2. For i in training_steps:

   1. rareness_threshold = rareness_threshold_schedule(i)

   2. Sample a text data point, x, from Dt with a p_LLM(x) < rareness_threshold

   3. if i % social_step_every_n == 0:

      1. Through model similarity methods like CKA, identify top-K most similar reward models from our reward model dataset, Dr, to the reward model we are training.

      2. R_test = Randomly sample one reward model from this set.

      3. score_target = R_test(x) Evaluate the text using the chosen reward model

   4. else:

      1. score_target = LLM_score(x)

   5. Loss = |R(x) - score_target|^2

In this implementation, we alternate between training steps where

1. Social Step: The reward model is trained to match the prediction of another randomly sampled reward model, prioritizing reward models that are similar to it, based on the heuristic that socially we engage with people who are similar to us.

2. Explore and Evaluate Step: The frozen LLM scores a data point, and the reward model is trained to match this prediction.

We train until convergence, and once the reward model is done, we use it to perform RL on the LLM.

Implementation 2 - Active Learning with LLM in the loop. Reward model and LLM are trained simultaneously

Definitions:

• LLM = Pretrained LLM

• Dr = Dataset of reward models

• Dt = Dataset of texts

• K = number of reward models to consider when grabbing the top-k most similar

• social_step_every_n = how often to perform a social learning step

• rareness_threshold_schedule = a threshold that considers the rareness of a text data point. Over the course of training, sampled text data points will becomer progressively rarer.

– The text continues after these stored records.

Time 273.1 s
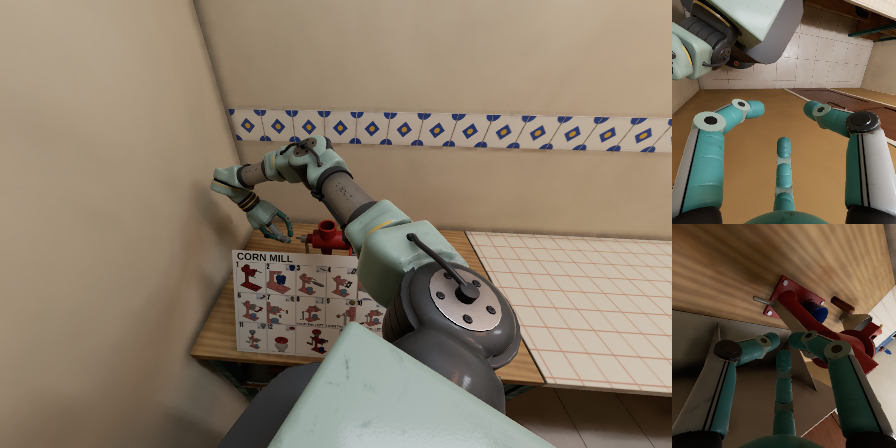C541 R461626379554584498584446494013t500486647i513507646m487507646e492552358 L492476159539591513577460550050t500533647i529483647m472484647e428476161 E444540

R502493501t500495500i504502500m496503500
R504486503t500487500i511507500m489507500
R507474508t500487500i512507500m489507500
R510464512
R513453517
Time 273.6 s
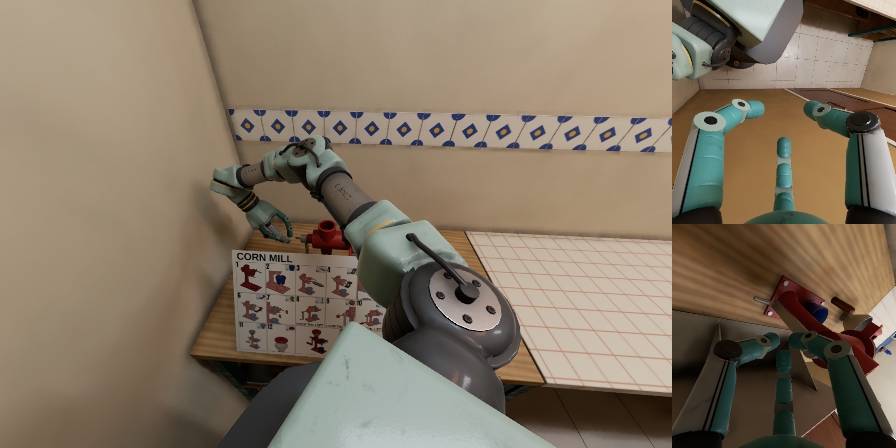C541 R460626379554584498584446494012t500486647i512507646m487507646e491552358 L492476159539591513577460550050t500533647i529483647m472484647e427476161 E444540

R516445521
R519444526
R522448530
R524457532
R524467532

• R = reward model we training

• training_steps = number of training steps

• LLM_begin_training_step = step at which we begin performing RL training over the LLM

• p_LLM(x) = Evaluating the probability of a sample

1. Randomly initialize reward model weights, R.

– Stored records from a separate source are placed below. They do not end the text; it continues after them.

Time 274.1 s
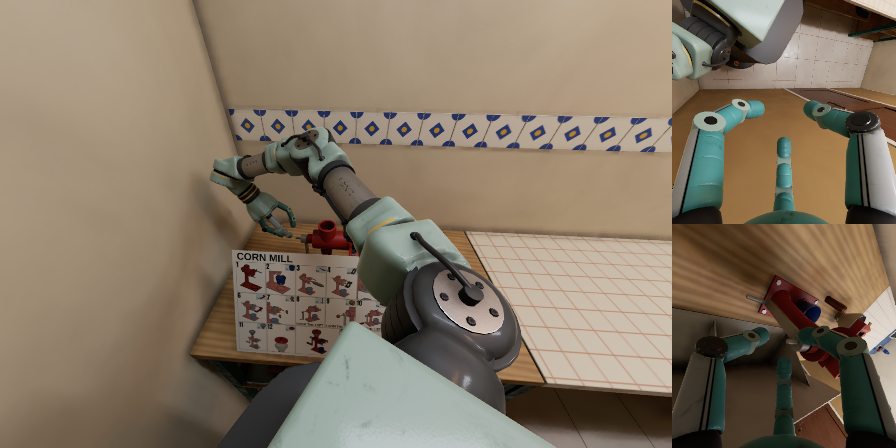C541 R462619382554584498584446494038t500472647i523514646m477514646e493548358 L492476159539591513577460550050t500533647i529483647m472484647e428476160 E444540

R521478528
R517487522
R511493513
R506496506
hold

2. For i in training_steps:

   1. rareness_threshold = rareness_threshold_schedule(i)

   2. Sample a text data point, x, from Dt with a p_LLM(x) < rareness_threshold

   3. if i % social_step_every_n == 0:

      1. Through model similarity methods like CKA, identify top-K most similar reward models from our reward model dataset, Dr, to the reward model we are training.

      2. R_test = Randomly sample one reward model from this set.

      3. score_target = R_test(x) Evaluate the text using the chosen reward model

   4. else:

      1. score_target = LLM_score(x)

   5. Loss = |R(x) - score_target|^2

   6. if i > LLM_begin_training_step:

      1. Perform RL step to update LLM weights using our actively training reward model R

This implementation is similar to the prior, however given that the LLM is now training within this loop, the p_LLM(x) function as well as LLM_score(x) function change over the course of training. Theoretically, we might expect text data points the LLM originally deems rare to become less rare as they are seen. Additionally, we might expect that the LLM's ratings adjust as it is reinforced towards certain kinds of data points (though this part might be more nuanced since we aren't necessarily using RL to determine how to score points, this could possibly use some adjustments).

There is likely lots of holes to poke here on the specifics here, or even if it would give us the results we want, though the general framework appears plausible.